Following a contested case hearing held on December 7, 2001, pursuant to the Texas Workers’ Compensation Act, TEX. LAB. CODE ANN. § 401.001 et seq. (1989 Act), the hearing officer resolved the sole disputed issue by finding that the designated doctor’s amended report of September 18, 2001, is afforded presumptive weight and is not overcome by the great weight of the other medical evidence and by concluding that, based on the designated doctor’s report, the respondent’s (claimant) impairment rating (IR) is 25%. The appellant (carrier) urges in its request for review that “the great weight of the evidence seems to be that the 19% [IR] should be the correct one” because “by July 19, 2000, all physicians were in agreement with a 19% [IR].” The file does not contain a response from the claimant.

DECISION

Affirmed.

The claimant testified that she injured her knee and back when she tripped and fell at work on ____________, and that she subsequently underwent two operations on her lower back in the coccyx area and three operations on her right knee. She indicated that the last two operations took place on June 14, 2000, and October 27, 2000, after the carrier’s doctor had assigned a 12% IR on November 3, 1999, and the designated doctor had assigned a 12% IR on January 6, 2000. Her treating doctor assigned a 19% IR on July 16, 2000, and the designated doctor subsequently agreed with the treating doctor’s 19%. The evidence reflects that the designated doctor reexamined the claimant on September 18, 2001, and amended his IR to 25%. The carrier takes the position that the great weight of the medical evidence supports an IR of 19% because the carrier’s doctor assigned 18%, the treating doctor assigned 19%, and the designated doctor agreed with the treating doctor’s 19% rating before reexamining the claimant and issuing a new report in response to a request for clarification.

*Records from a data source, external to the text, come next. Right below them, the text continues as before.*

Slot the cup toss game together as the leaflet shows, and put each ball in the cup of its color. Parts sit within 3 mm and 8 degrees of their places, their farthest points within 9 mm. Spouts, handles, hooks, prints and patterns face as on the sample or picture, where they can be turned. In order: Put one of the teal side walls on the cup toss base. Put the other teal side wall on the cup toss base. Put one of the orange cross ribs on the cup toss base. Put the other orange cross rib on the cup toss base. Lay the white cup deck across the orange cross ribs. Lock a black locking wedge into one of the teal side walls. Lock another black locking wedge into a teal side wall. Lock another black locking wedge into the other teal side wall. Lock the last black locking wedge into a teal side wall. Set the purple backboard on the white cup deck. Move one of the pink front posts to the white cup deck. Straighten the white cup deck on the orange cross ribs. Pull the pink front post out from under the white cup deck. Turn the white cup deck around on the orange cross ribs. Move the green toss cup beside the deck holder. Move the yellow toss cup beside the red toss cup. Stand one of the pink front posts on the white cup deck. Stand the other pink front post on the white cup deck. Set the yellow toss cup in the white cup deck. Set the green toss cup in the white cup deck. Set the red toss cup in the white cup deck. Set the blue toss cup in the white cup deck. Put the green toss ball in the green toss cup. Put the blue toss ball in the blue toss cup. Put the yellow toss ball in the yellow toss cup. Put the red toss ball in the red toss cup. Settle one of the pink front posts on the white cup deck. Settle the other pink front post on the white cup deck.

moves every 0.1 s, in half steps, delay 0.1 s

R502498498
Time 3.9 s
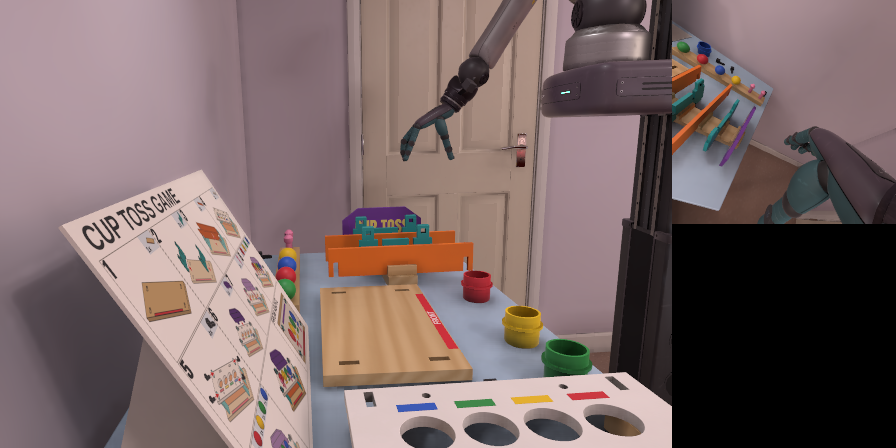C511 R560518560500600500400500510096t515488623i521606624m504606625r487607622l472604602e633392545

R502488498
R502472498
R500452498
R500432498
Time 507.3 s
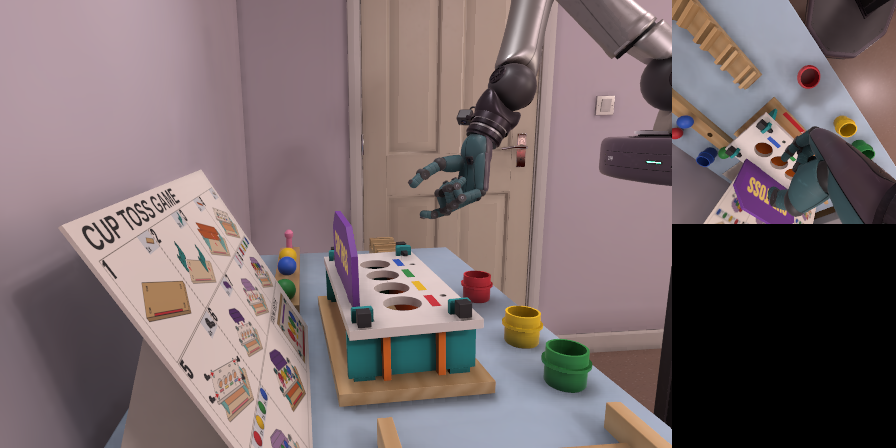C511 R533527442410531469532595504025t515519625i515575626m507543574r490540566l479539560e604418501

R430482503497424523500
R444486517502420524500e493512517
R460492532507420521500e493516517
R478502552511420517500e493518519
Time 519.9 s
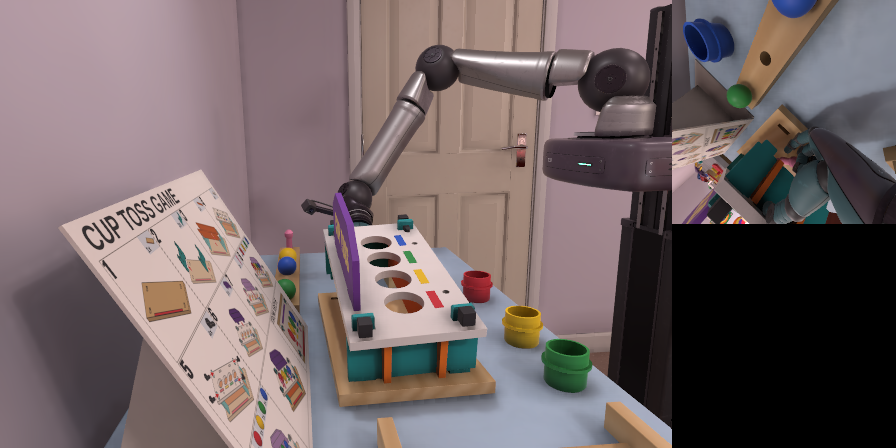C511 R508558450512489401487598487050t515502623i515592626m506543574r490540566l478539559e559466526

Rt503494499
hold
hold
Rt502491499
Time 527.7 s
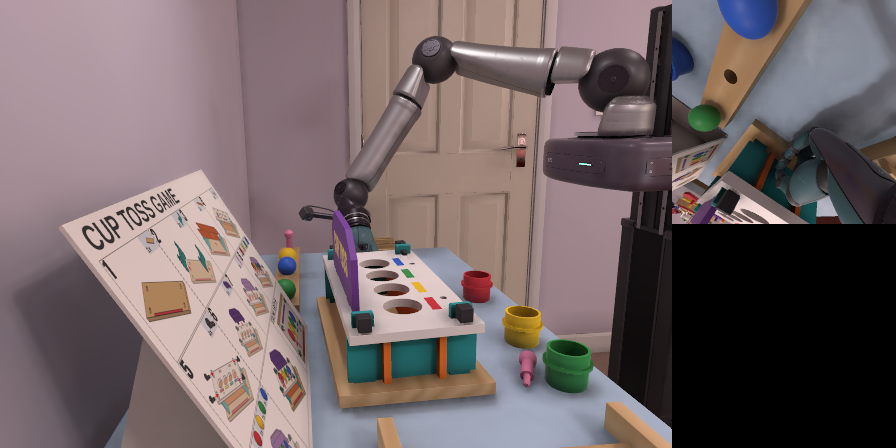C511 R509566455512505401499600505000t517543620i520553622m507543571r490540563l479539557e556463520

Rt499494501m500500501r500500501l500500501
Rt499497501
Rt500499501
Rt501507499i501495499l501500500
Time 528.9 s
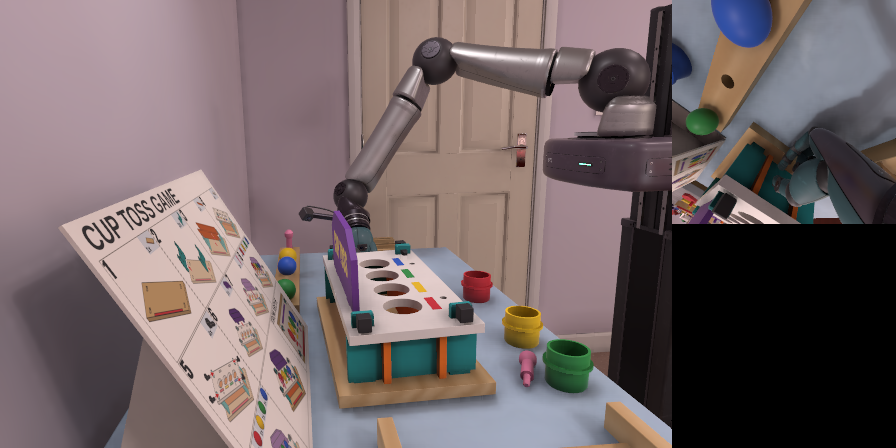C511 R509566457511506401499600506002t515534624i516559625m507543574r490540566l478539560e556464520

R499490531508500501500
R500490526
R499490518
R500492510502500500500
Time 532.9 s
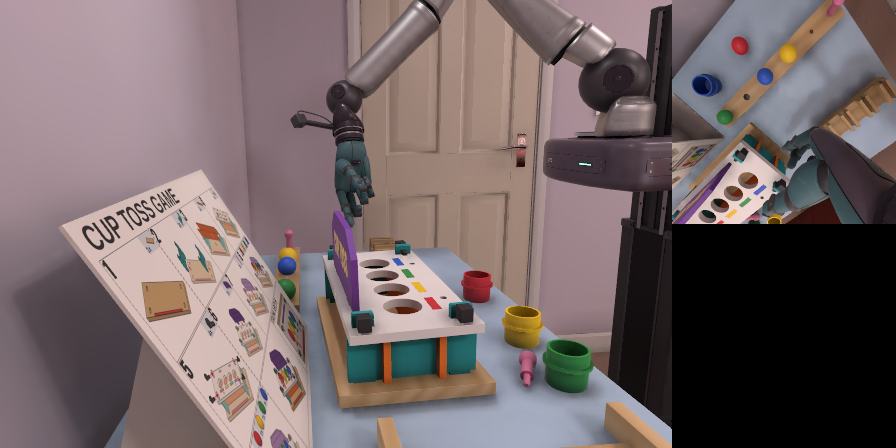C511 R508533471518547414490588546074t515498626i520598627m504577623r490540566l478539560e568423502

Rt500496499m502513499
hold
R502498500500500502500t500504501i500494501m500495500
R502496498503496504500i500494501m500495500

Section 408.125(c) provides in part that the report of the designated doctor shall have presumptive weight and the Texas Workers’ Compensation Commission (Commission) shall base the IR on that report unless the great weight of the other medical evidence is to the contrary. Tex. W.C. Comm’n, 28 TEX. ADMIN. CODE § 130.6(i) (Rule 130.6(i)), effective January 2, 2002, provides in part that the designated doctor shall respond to any Commission request for clarification and that “[t]he doctor’s response is considered to have presumptive weight as it is part of the doctor’s opinion.” The Appeals Panel has given immediate application to this new rule. See Texas Workers’ Compensation Commission Appeal No. 013042-s, decided January 17, 2002. And see Texas Workers’ Compensation Commission Appeal No. 012977, decided January 22, 2002; Texas Workers’ Compensation Commission Appeal No. 012941, decided January 22, 2002; and Texas Workers’ Compensation Commission Appeal No. 013025, decided January 28, 2002. We are satisfied that, based on the evidence of record, the determination of the hearing officer giving presumptive weight to the designated doctor’s amended report is not so against the great weight and preponderance of the evidence as to be clearly wrong or manifestly unjust. Cain v. Bain, 709 S.W.2d 175, 176 (Tex. 1986).

The decision and order of the hearing officer are affirmed.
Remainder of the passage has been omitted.